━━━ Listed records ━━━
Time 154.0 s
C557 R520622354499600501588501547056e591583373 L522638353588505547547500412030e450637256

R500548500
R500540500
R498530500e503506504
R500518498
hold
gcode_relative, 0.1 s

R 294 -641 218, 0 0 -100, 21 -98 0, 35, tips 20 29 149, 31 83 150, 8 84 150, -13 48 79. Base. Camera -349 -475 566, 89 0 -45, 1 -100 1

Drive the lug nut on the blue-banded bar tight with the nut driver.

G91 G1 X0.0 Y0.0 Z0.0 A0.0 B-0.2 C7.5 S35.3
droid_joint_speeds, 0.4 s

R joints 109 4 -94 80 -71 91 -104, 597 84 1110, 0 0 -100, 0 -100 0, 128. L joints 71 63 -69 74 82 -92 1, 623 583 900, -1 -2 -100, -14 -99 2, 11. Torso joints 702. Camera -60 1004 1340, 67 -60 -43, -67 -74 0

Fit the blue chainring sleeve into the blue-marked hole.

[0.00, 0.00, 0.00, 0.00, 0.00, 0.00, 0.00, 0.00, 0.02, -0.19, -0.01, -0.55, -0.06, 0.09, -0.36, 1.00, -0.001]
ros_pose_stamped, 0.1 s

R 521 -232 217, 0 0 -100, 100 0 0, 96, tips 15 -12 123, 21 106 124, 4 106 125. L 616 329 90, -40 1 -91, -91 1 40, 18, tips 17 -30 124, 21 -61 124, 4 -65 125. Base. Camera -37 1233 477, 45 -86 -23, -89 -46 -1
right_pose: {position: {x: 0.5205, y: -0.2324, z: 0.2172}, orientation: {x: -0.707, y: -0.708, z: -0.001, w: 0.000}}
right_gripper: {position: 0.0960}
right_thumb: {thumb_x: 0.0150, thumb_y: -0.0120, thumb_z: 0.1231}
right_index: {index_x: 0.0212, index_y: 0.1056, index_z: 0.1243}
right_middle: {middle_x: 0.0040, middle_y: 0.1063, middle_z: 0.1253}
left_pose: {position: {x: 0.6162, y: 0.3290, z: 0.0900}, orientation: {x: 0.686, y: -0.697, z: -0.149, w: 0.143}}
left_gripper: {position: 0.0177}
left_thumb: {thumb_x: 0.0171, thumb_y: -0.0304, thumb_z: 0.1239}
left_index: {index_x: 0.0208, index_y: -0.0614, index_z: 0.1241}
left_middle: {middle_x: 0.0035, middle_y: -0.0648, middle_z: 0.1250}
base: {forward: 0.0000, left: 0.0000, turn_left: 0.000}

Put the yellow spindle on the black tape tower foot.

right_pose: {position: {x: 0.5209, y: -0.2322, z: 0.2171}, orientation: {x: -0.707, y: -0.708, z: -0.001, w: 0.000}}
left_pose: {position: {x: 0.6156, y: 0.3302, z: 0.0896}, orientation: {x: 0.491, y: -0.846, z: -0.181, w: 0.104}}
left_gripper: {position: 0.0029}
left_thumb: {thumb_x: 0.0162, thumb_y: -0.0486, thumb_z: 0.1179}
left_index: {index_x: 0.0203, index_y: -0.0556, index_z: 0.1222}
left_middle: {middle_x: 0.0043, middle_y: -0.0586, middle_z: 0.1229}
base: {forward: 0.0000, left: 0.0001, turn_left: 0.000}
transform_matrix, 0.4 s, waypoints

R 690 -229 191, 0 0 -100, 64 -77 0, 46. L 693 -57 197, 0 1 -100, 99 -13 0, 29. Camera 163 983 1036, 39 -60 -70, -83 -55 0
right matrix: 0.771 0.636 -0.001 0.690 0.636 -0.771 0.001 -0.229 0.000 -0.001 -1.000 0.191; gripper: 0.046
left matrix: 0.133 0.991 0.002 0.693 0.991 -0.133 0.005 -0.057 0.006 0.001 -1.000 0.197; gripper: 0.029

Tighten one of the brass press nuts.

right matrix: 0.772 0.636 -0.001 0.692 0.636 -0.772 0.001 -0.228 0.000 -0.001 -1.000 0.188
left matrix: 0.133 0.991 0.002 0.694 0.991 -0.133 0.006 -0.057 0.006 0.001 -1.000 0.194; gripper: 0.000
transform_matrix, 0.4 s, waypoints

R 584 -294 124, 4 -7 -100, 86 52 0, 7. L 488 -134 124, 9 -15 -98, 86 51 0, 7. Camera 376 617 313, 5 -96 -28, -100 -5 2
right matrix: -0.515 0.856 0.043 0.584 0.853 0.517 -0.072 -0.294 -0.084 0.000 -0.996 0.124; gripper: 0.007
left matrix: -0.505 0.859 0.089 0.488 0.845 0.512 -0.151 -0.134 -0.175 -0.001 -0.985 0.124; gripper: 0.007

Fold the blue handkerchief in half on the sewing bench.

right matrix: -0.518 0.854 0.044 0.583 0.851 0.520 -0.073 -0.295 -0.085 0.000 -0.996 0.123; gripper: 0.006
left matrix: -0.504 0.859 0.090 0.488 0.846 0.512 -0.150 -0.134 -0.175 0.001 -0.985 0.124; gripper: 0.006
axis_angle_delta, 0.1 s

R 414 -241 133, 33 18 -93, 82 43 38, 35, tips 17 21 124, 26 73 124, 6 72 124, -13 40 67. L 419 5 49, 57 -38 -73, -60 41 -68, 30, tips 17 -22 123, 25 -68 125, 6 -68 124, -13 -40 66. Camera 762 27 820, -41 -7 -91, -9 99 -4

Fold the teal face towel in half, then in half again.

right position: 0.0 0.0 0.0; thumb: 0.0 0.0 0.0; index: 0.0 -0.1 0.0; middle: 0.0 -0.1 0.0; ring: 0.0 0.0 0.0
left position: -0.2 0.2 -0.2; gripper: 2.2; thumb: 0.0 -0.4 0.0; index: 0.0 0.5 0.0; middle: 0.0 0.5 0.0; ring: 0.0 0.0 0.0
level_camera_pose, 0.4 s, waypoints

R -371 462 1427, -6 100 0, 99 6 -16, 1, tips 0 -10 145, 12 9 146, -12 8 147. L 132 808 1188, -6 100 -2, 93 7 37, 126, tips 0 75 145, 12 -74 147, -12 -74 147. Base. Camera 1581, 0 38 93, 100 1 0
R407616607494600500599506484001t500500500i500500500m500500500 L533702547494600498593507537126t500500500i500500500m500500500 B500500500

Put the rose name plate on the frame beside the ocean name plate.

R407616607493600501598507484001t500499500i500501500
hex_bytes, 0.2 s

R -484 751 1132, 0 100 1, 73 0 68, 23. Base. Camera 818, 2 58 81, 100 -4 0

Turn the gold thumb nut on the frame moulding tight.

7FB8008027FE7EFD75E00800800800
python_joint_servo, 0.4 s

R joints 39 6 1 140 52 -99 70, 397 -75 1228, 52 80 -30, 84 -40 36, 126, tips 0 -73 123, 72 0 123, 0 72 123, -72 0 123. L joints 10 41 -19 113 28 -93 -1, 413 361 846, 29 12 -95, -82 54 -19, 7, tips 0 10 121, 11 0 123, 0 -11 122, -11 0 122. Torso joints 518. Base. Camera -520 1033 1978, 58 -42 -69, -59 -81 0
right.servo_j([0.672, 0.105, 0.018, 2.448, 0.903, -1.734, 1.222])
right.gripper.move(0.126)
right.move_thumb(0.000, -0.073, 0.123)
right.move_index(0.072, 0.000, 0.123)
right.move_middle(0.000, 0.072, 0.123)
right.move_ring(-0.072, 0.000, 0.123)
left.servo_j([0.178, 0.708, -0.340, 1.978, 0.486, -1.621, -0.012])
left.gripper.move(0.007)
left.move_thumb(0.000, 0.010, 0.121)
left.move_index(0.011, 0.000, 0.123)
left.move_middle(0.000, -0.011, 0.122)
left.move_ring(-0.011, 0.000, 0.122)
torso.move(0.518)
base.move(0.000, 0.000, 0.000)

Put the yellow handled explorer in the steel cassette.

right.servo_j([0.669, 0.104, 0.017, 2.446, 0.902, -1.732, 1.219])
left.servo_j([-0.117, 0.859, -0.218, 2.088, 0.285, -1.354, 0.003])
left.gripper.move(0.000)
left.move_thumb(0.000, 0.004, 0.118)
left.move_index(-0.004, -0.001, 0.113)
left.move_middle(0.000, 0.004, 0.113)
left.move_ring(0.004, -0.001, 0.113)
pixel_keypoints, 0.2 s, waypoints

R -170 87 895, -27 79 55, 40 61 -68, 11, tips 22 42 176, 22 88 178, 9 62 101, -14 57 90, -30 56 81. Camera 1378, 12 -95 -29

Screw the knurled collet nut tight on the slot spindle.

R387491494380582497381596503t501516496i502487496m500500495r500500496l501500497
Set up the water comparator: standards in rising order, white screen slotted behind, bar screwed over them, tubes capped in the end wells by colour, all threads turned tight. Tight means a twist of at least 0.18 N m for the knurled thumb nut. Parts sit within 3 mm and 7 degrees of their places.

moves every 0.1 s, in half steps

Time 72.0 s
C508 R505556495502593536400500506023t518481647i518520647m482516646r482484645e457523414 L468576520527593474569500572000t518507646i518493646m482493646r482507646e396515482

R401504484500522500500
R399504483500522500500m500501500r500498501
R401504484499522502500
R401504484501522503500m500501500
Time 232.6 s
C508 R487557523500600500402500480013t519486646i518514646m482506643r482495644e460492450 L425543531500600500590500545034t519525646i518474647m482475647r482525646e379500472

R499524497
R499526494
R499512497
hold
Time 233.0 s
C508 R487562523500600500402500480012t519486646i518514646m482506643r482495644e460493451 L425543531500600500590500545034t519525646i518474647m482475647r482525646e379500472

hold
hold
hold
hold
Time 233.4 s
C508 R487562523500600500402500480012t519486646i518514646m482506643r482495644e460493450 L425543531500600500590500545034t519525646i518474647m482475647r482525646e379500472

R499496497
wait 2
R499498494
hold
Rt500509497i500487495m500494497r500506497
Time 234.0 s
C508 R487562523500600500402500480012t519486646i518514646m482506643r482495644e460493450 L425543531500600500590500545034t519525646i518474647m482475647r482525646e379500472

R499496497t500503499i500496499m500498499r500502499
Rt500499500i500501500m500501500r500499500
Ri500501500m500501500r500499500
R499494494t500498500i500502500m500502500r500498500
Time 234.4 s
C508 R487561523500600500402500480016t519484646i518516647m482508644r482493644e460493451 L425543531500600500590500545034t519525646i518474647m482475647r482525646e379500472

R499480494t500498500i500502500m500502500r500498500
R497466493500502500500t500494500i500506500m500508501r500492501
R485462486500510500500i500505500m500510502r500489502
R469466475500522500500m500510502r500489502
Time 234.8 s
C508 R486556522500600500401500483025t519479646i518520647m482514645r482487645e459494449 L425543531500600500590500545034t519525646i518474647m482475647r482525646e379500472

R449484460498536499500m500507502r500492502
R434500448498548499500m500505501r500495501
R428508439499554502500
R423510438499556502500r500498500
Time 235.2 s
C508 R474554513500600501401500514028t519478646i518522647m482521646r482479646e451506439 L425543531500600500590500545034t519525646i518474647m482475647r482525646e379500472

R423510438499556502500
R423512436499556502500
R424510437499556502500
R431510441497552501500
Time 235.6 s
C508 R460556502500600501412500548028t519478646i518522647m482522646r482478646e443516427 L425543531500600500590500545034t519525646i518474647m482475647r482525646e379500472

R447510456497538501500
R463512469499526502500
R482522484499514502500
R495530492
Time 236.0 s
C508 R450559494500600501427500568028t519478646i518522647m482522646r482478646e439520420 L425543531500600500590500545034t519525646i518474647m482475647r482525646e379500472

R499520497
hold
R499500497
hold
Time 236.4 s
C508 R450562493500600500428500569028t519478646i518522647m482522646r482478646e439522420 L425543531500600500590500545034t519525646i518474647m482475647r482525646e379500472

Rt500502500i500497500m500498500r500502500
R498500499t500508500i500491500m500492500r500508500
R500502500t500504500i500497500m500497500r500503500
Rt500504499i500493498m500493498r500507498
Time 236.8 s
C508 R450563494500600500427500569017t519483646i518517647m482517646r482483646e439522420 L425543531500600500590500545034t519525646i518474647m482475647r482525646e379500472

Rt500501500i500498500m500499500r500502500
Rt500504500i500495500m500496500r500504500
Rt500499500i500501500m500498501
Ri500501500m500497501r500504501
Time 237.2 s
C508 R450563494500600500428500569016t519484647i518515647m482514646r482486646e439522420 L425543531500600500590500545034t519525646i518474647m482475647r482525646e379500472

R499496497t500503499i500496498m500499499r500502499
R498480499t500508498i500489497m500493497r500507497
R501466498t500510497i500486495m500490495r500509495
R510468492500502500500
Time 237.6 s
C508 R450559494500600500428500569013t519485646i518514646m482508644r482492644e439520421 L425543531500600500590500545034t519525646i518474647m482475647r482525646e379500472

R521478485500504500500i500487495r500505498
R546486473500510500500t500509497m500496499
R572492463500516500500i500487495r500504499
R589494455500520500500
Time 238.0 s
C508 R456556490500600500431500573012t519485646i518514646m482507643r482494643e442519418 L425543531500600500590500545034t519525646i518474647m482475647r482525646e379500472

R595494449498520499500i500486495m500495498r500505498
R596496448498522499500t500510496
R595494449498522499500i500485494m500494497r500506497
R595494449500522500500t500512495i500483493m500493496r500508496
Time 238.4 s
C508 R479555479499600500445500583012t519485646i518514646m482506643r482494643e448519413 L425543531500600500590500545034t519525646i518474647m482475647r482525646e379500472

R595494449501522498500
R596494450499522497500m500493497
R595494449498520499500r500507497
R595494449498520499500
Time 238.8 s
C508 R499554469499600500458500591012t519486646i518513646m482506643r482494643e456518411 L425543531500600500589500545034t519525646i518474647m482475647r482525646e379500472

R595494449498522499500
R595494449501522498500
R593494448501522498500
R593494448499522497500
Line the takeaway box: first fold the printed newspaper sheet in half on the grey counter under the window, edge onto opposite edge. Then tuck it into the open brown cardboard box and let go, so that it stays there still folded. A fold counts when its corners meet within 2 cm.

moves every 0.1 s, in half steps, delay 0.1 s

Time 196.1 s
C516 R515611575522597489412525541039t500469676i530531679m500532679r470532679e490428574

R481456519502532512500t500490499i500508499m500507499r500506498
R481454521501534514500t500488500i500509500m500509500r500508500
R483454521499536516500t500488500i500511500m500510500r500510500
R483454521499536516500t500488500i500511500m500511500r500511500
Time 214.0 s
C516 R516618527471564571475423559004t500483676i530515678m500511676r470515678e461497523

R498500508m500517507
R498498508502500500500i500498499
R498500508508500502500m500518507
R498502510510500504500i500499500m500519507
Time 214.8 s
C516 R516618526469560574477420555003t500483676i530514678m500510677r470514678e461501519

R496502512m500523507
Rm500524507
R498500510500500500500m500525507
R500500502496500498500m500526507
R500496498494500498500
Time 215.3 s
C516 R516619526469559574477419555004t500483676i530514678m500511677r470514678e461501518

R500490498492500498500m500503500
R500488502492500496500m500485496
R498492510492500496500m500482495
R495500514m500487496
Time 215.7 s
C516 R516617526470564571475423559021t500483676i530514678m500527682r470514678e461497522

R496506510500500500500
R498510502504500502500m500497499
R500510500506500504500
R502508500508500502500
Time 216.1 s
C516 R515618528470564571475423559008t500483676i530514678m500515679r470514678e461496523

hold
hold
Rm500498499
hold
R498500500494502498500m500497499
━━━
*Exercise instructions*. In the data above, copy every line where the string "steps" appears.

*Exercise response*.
moves every 0.1 s, in half steps
moves every 0.1 s, in half steps, delay 0.1 s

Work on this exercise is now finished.